Neue MS-Medikamente greifen B-Zellen an:
Bis vor Kurzem konzentrierte sich die MS-Forschung vor allem auf die T-Zellen, die sogenannten T-Helfer-Lymphozyten. Sie sind die Wächter der Immunabwehr, die beispielsweise bei Infektionen mit Viren oder Bakterien Alarm schlagen. Bei etwa jeder tausendsten Person gerät die Fähigkeit der zellulären Aufpasser, zwischen körpereigenen und fremden Strukturen zu unterscheiden, durcheinander. Resultat ist, dass die fehlgeleiteten T-Zellen das eigene Nervengewebe attackieren – der Beginn von MS. Allerdings sind die T-Zellen nicht allein verantwortlich. «Auf die Spur, dass auch die B-Zellen eine wichtige Rolle in der Pathogenese spielen, führte uns eine Klasse von MS-Medikamenten namens Rituximab und Ocrelizumab», erläutert Roland Martin. Diese beseitigen die B-Zellen, was die Hirnentzündung und die Krankheitsschübe der Patienten sehr wirksam hemmt.

Rolle der B-Zellen als «Mittäter» entlarvt:
Die konkrete Rolle der B-Zellen ermittelten die Forschenden mit Hilfe eines experimentellen In-vitro-Systems, mit dem Blutproben untersucht werden können. Im Blut von MS-Betroffenen zeigte sich eine erhöhte Aktivierung und Zellteilung jener T-Zellen, die sich gegen die körpereigenen Nervenfaserhüllen richten. Auslöser waren B-Zellen, die mit den T-Zellen interagieren. Wurden die B-Zellen eliminiert, hemmte dies sehr wirksam die T-Zellvermehrung. «Damit», so Martin, «ist es uns gelungen, den bisher noch unklaren Wirkmechanismus dieser MS-Medikamente zu entschlüsseln.»

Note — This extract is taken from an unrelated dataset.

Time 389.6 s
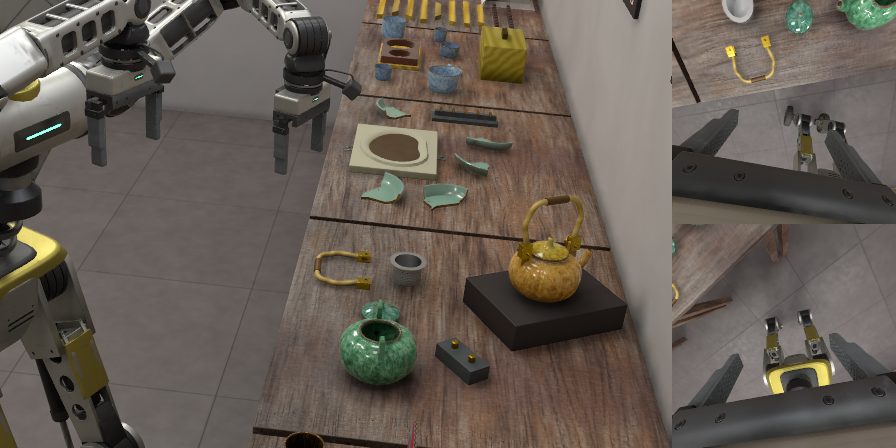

Aktivierte T-Zellen wandern ins Gehirn:
Das Team entdeckte zudem, dass sich unter den aktivierten T-Zellen im Blut insbesondere solche befinden, die bei Krankheitsschüben von MS-Patienten auch im Gehirn auftreten. Vermutlich sind sie für die Entzündungsherde verantwortlich. Weitere Untersuchungen zeigten, dass diese T-Zellen Strukturen eines Proteins erkennen, das sowohl von den B-Zellen wie auch von Nervenzellen im Gehirn produziert wird. Nach der Aktivierung im peripheren Blut wandern die T-Zellen ins Gehirn ein, wo sie das Nervengewebe zerstören. «Unsere Resultate erklären nicht nur, wie die neuen MS-Medikamente wirken, sondern bahnen auch den Weg für neue Ansätze in der MS-Grundlagenforschung und -therapie», folgert Roland Martin.

Finanzierung:
Das Forschungsprojekt wurde massgeblich vom «ERC Advanced Grant» des Europäischen Forschungsrates unterstützt. Weitere Mittel stammen vom Klinischen Forschungsschwerpunkt Multiple Sklerose der UZH, der Schweizerischen Multiple Sklerose Gesellschaft, dem Schweizerischen Nationalfonds sowie mehreren schwedischen Förderinstrumenten.